Eyes Without A Face is a very engaging, but bleak horror film. Not bleak in the sense of the horror exploitation films of the 1970s, where the endings erred on the side of “Nobody survived and this is going to happen again” or even just “None of our protagonists survived” as was the case of Night of The Living Dead. The film’s ending does have a true sense of catharsis, and if it was narratively framed differently, it would end on a much more upbeat note.
To get into this, I’m going to have to get into spoilers for a film from 1960. If you want to come in cold, consider this your warning.
The film fits into the same sort of narrative concept as movies like “The Brain That Would Not Die” and “Donovan’s Brain”, but with a far less dramatic injury spurring the plot. Christiane Génessier, the daughter of a famous plastic surgeon, has her face maimed horrifically in a car accident while her father was driving. In an attempt to make it right, Doctor Gènessier seeks to get her a new face by finding beautiful women, killing them as part of the process of taking off their face, and then grafting the face onto his daughter’s head.

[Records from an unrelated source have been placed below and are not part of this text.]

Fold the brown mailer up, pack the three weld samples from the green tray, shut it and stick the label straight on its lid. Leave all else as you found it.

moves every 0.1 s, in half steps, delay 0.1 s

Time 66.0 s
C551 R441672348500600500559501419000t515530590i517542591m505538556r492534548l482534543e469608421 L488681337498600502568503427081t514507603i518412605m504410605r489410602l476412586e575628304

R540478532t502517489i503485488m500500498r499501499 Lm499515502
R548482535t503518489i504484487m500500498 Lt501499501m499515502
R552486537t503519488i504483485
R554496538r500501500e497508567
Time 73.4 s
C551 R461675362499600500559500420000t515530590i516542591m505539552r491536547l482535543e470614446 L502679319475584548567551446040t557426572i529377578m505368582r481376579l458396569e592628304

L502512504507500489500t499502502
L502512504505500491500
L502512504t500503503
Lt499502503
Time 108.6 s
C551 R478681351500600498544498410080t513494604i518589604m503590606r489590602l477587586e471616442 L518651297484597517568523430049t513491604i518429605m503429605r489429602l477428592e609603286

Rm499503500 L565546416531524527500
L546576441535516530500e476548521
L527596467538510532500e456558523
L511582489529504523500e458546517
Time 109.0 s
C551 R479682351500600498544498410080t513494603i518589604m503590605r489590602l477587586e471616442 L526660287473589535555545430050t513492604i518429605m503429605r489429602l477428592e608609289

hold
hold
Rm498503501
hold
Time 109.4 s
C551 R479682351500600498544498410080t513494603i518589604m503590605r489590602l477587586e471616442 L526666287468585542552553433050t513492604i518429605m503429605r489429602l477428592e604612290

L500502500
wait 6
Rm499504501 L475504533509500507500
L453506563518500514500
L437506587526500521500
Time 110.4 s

However, as he runs into repeated failures, he ends up having to kill again and again as he tries to refine the procedure. Meanwhile, his daughter is cooped up and isolated from the rest of society, and is becoming more and more distraught at the fact that her father has, among other things, faked her death to cover up his murders, and in the process isolated her from society and in particular her fiance.
Where the film gets bleak is through the absence of the kind of investigative force that comes up in these stories, whether it’s through the loved ones of one of the victims trying to investigate the deaths, or the police trying to track down the cause of these murders, there’s some narrative driving force in the plot that the audience follows, while the villains do their work. When the film ends and the villain is thwarted, it through the actions of these characters, whether through the implication that the law, or your friends, or society will help you when things go bad.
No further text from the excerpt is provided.